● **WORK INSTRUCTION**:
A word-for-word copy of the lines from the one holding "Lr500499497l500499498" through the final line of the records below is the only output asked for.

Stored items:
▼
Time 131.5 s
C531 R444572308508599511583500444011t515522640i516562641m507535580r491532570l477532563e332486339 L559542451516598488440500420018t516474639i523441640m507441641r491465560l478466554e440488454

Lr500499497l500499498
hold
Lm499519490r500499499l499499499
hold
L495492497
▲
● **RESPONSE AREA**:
Lr500499497l500499498
hold
Lm499519490r500499499l499499499
hold
L495492497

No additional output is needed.